L3Cube-MahaCorpus and Marathi BERT

L3Cube-MahaCorpus is a Marathi monolingual data set scraped from different internet sources. We expand the existing Marathi monolingual corpus with 24.8M sentences and 289M tokens. We also present, MahaBERT, MahaAlBERT, and MahaRoBerta all BERT-based masked language models, and MahaFT, the fast text word embeddings both trained on full Marathi corpus with 752M tokens.
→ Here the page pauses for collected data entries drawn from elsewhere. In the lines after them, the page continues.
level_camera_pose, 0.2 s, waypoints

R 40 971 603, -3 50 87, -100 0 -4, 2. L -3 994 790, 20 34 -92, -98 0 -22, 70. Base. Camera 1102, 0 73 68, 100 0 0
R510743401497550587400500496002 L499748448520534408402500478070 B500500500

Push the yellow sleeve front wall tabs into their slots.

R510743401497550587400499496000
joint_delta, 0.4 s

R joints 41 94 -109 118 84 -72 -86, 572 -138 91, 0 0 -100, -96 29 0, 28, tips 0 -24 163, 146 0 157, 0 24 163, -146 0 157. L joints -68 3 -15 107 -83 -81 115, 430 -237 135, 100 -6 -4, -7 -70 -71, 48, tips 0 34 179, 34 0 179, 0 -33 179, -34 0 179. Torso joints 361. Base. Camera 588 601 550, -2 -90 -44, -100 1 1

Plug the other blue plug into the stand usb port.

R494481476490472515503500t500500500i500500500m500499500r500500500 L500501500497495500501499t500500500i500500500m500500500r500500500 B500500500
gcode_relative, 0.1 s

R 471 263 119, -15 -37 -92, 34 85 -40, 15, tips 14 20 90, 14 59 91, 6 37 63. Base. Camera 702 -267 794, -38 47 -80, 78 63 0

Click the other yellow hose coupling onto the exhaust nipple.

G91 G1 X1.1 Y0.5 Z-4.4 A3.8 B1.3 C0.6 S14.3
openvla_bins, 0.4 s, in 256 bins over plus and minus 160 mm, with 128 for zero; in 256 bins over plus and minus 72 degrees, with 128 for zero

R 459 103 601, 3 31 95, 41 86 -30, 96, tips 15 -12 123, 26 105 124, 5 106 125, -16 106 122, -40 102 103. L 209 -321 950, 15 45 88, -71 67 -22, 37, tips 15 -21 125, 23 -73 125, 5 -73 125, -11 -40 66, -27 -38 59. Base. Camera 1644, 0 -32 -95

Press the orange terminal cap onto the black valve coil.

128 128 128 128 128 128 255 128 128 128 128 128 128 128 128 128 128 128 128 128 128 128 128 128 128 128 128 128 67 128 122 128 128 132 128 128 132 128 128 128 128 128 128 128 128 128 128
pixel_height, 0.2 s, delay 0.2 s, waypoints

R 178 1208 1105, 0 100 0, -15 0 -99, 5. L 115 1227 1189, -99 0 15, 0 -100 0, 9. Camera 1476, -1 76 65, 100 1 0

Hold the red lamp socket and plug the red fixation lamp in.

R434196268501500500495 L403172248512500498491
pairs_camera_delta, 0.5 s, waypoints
The evaluation details are mentioned in our paper link

Dataset Statistics

L3Cube-MahaCorpus(full) = L3Cube-MahaCorpus(news) + L3Cube-MahaCorpus(non-news)
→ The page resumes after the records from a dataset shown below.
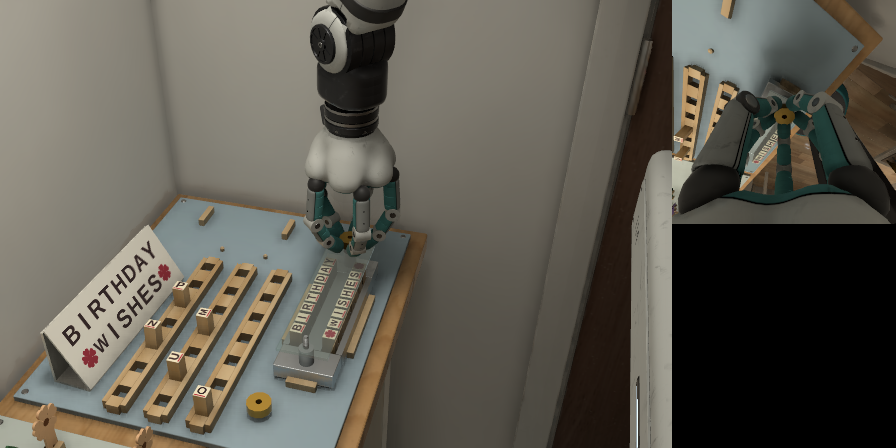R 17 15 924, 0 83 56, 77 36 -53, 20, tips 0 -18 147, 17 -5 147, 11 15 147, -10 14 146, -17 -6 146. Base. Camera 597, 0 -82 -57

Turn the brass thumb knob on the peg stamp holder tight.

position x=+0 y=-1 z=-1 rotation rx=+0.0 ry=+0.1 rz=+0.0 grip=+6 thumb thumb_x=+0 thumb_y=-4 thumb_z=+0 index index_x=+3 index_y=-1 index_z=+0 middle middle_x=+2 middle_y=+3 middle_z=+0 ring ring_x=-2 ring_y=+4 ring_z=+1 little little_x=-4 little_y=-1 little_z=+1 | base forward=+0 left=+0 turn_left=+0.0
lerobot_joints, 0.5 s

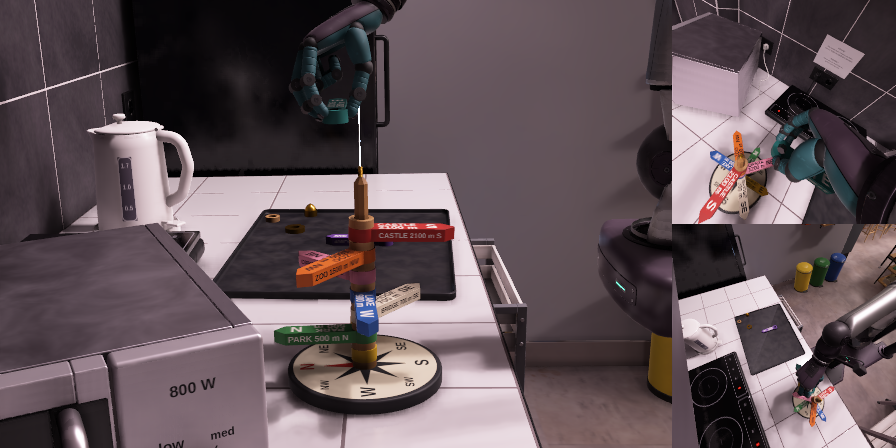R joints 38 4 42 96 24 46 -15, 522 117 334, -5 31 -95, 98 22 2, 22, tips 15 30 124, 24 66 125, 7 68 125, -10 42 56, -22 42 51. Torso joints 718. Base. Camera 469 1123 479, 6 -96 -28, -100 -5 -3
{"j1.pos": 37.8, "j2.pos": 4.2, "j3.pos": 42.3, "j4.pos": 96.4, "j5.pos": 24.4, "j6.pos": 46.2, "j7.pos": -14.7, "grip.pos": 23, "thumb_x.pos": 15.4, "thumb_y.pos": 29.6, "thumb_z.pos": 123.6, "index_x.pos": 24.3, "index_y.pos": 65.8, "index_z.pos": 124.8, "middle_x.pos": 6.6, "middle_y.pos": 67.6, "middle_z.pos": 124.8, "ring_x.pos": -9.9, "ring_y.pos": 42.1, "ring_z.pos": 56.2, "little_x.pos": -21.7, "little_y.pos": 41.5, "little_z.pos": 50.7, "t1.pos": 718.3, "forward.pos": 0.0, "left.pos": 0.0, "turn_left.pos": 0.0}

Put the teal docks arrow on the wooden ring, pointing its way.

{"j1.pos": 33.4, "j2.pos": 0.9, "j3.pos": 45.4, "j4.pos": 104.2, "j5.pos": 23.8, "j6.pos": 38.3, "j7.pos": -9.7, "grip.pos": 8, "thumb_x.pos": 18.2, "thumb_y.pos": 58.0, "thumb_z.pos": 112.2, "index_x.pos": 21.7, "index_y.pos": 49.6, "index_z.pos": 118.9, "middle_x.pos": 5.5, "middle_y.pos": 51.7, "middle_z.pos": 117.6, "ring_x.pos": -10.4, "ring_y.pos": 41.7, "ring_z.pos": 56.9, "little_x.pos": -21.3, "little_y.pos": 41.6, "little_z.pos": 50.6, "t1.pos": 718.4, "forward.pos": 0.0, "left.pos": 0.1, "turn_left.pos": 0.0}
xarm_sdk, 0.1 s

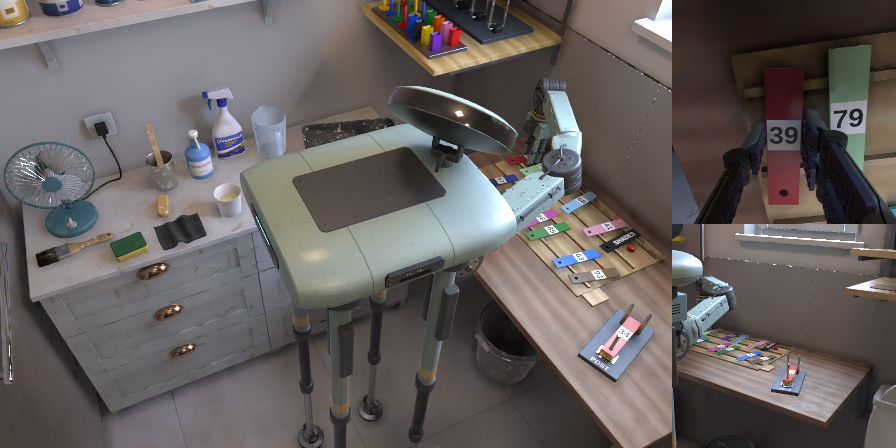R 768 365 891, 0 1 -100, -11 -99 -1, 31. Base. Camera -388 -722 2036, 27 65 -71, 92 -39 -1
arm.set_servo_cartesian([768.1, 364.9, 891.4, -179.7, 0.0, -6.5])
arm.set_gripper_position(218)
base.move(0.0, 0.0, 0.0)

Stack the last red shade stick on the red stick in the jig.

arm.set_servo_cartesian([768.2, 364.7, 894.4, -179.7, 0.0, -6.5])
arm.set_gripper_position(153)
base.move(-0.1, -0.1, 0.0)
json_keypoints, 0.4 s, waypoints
Full Marathi Corpus incorporates all existing sources .

Dataset #tokens(M) #sentences(M) Link
L3Cube-MahaCorpus (news) 212 17.6 link
L3Cube-MahaCorpus (non-news) 76.4 7.2 link
L3Cube-MahaCorpus (full) 289 24.8 link
Full Marathi Corpus (all sources) 752 57.2 link

L3Cube-MeCorpus and code-mixed MeBERT

L3Cube-MeCorpus is a first-of-its-kind large code-mixed Marathi-English (Mr-En) corpus with 10 million social media sentences released in paper .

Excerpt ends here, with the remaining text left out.